Building a Distributed Generic Recommender Using Scalable Data Mining Library

Building a Distributed Generic Recommender Using Scalable Data Mining Library Recommender systems produce list of recommended items through content based or collaborative or hybrid combination of these two approaches. The paper presents a generic approach for performing collaborative filtering using data mining techniques to discover relationships among users and items. Using generic model techniques a single recommender system can produce recommendations about a variety of items. The methodologies reported for development of recommender systems are not efficient for generic application. The difference in the implementations of recommender depends upon how they analyze the big input data to recognize the similarity between users and items that indicates the relevant preferences for that user.

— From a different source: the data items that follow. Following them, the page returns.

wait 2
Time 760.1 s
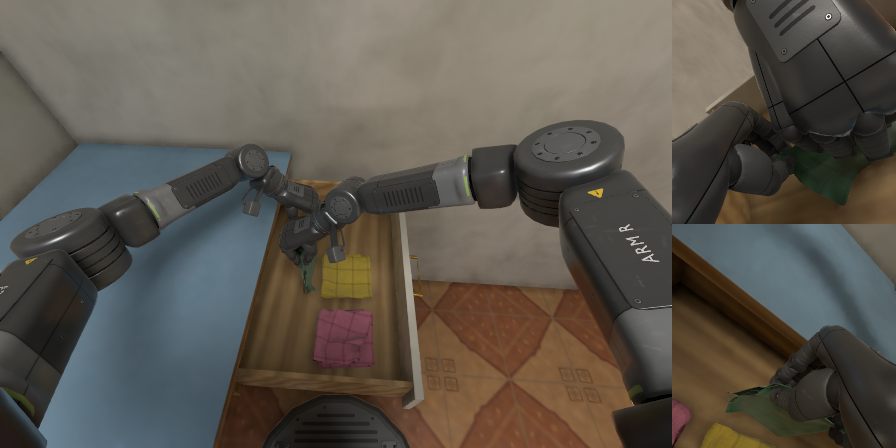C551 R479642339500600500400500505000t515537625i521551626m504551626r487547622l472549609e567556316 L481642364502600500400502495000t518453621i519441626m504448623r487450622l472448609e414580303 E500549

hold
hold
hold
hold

Generic user based recommender works with data model encapsulating recommender input data in Apache Mahout which is extensible data mining library. The recommender system framework can use any similarity metric. We have chosen Pearson correlation because the computation would be fast. One of the parameters of user based recommender is User-Neighborhood. Fixed-size Neighborhood has the advantage that the recommendations are based on fewer similar users. Hadoop software library allows distributed processing of big data across multiple clusters of nodes. The paper describes an implementation using Apache Mahout and Hadoop and also explores feasible augmentation that can enhance efficiency of recommendation. This paper reports successful implementation of generic recommender.